Ко мне подсел совершенно незнакомый человек и сказал мне, что мы якобы были с ним знакомы в Киеве и что он знал моего отца и брата (которых я не знал). Но толком рассказать он о них не хотел. Мне казалось, он в парике — длинные льняные волосы до плеч. “Давайте еще встретимся, поговорим”, — предложил он. Я что-то пробормотал: он мне был неприятен. Вспомнил, что сам надел такой же парик, когда прикидывался эстонским поэтом.

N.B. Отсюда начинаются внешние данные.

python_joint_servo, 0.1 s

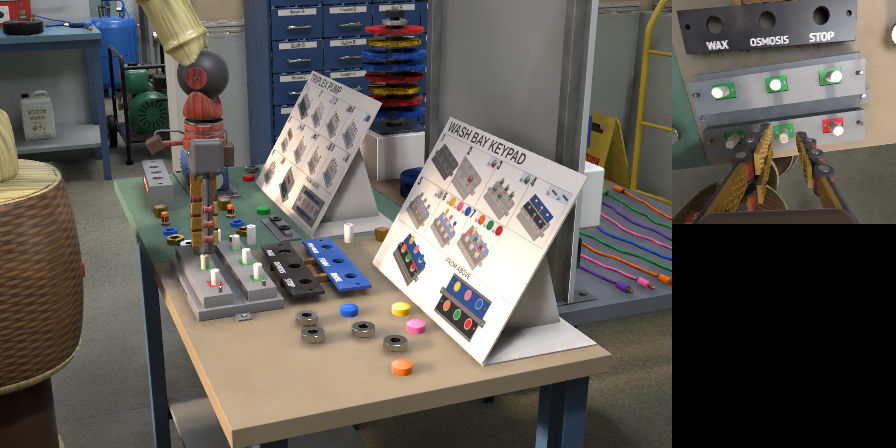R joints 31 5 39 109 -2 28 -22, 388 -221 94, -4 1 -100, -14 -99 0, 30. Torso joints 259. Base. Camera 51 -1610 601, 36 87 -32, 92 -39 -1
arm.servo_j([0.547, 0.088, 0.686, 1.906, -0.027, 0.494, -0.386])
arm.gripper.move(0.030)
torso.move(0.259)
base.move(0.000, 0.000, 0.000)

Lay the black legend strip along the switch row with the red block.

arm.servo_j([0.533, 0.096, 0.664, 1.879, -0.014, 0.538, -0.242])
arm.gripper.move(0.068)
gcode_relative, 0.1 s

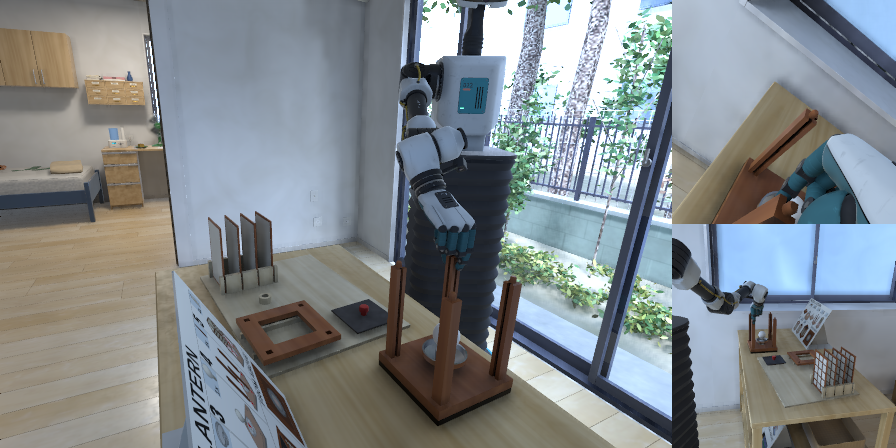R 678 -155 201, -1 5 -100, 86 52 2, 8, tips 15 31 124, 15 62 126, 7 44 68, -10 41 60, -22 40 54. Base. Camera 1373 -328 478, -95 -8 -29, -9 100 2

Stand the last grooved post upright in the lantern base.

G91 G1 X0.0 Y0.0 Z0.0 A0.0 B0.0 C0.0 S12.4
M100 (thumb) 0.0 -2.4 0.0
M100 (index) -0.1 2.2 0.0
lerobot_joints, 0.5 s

Но после заключительного вечера, происходившего в краковском театре, я снова увидел его. До этого все участники симпозиума произносили речи о смысле смерти в современной культуре, читали стихи, горели свечи, девушки в белых полупрозрачных одеяниях в виде призраков кружились на заднем плане. Когда я сходил со сцены по крутым ступенькам, сразу увидел вчерашнего знакомца — этого желтоволосого и будто белоглазого человека. Он торопливо, схватив меня за руку, прошептал: “Я вчера не успел сказать вам — вы не знаете, — что вашего брата убили. Просто нашли с пулей в затылке на даче”.
…..
Мы даже не дружили с Леной Ш. Я увидел ее впервые на какой-то вечеринке у малознакомых художников. Едва войдя, она подошла к окну, выходящему во двор. Кажется, это был пятый этаж. Потом взяла со стола бутылку и кинула ее во двор не глядя. Некоторые потом говорили, что там могли играть дети или просто прохожий мог себе идти. Но она знала как будто, что там нет никого. Почему-то сразу же всеми овладела мысль, что сейчас она сама прыгнет вслед за бутылкой. Но этого не произошло. Все оживились. Я подсел к ней и заговорил о том, что люблю ее стихи давно. Она выслушала и сказала: “А знаете, мне надоело писать от себя. Я бы хотела сочинить что-нибудь от лица мужчины. Вот вроде вас — худого, печального, не совсем русского”. — “Я как раз местный, — признался я, — несмотря на мою эстонскую фамилию, я здесь и родился”. — “Ну вы разрешите одолжить ваш вид, ваш облик ненадолго”, — говорила она, уже довольно пьяная. Я не придал этому серьезного значения и согласился.
Но у нее слово не расходилось с делом. Вскоре она позвонила мне и попросила прийти для знакомства с Витей К., который мог бы, если захочет, устроить чтение в Клубе-81. “Только, пожалуйста, наденьте парик — вдруг он вас где-то видел, хоть вы редко появляетесь на людях, как и я, но все-таки”.